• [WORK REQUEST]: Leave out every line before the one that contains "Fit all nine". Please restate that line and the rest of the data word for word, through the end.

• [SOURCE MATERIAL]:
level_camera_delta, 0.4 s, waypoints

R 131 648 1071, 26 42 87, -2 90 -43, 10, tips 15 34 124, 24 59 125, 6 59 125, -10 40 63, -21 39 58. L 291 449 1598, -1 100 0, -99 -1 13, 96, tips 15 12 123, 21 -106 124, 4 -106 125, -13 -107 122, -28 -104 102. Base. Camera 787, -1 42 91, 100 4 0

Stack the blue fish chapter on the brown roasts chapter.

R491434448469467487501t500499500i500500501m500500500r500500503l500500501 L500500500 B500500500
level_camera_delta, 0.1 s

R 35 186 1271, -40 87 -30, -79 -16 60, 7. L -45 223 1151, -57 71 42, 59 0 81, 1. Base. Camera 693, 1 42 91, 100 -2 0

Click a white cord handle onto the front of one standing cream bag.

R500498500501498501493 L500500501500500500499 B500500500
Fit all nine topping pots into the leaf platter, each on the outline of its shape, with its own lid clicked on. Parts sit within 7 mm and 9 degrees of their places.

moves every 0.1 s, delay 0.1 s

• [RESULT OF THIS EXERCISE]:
Fit all nine topping pots into the leaf platter, each on the outline of its shape, with its own lid clicked on. Parts sit within 7 mm and 9 degrees of their places.

moves every 0.1 s, delay 0.1 s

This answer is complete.